Die Evaluierung der beiden bereits seit 1999 in Bad Cannstatt, Baden-Württemberg, existierenden Einrichtungen hat eindrucksvoll bewiesen, dass die Verfahrensdauer auf diesem Weg erheblich zu verkürzen ist. Sie hat aber auch ergeben,dass es nicht allein um eine Beschleunigung geht. Es geht auch darum, bei der staatlichen und kommunalen Reaktion auf Straftaten die gesamte Lebenssituation der Jugendlichen einzubeziehen. Das ist gerade der Vorteil der Zusammenführung der einzelnen Ämter und Behörden.
Da sich das Konzept bewährt hat – Herr Kollege Klein hat es gesagt –, würden wir es gerne an zwei Standorten erproben: in Nord- und Südhessen. Wir glauben nämlich, dass die Bekämpfung der Jugendkriminalität sehr schnell in Angriff genommen werden sollte.
Darüber hinaus wollen wir eine feste Beteiligung und Einbeziehung der freien Träger.Auch das haben wir in unserem Antrag noch einmal klargestellt. Ich glaube aber, dass wir uns da einigen.
Aber das Ganze geht nicht ohne Personal. Das hat der Herr Minister in seinen Bericht auch ausgeführt. Bei den Staatsanwaltschaften gibt es ein Problem.Dort steht nämlich, dass die Mitarbeiter „hälftig“ aus dem vorhandenen Personal rekrutiert werden können. Das sehen wir nicht so. Die Staatsanwälte in Hessen haben eine Arbeitsbelastung von 160 %. Das geht also nicht, ohne weiteres Personal bei den Staatsanwaltschaften einzustellen. Darauf werden wir dringen.
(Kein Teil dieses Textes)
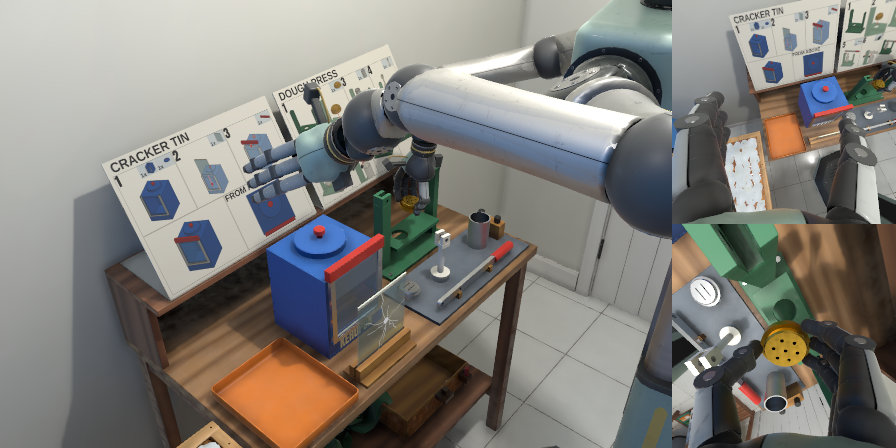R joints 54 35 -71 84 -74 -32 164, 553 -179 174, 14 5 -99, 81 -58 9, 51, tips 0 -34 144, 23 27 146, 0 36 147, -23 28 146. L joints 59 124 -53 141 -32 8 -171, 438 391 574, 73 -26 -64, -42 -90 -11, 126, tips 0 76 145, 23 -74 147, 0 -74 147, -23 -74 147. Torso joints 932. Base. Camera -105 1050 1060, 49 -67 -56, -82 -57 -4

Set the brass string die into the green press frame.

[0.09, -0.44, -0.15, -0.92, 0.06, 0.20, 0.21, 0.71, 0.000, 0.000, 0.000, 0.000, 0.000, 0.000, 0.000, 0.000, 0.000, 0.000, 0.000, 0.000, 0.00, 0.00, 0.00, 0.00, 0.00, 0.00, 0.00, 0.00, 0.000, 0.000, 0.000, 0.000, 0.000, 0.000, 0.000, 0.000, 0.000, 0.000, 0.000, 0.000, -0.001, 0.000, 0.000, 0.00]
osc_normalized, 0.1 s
Ich komme zum Schluss.– Ich erlaube mir,dem Herrn Minister noch einen guten Rat mit auf den Weg zu geben. Herr Minister, den meine ich sehr ernst. In das gewählte Verfahren haben Sie die Beteiligten, insbesondere das Jugendamt der Stadt Frankfurt, leider erst sehr spät einbezogen. Sie haben sie erst einbezogen, nachdem es in der Zeitung gestanden hat. Man konnte gestern in der „FAZ“ lesen,dass es dadurch große Probleme mit Verzögerungen gibt.
Herr Minister, ich kann Ihnen nur den Rat geben, die Beteiligten einzubeziehen, sie bei der Verwirklichung des Konzepts mitzunehmen. Deswegen werden wir im Ausschuss beantragen, eine Anhörung mit den Beteiligten durchzuführen. Herr Justizminister, vielleicht sollten Sie sich dann wieder häufiger im Justizministerium als im Kultusministerium blicken lassen. – Vielen Dank.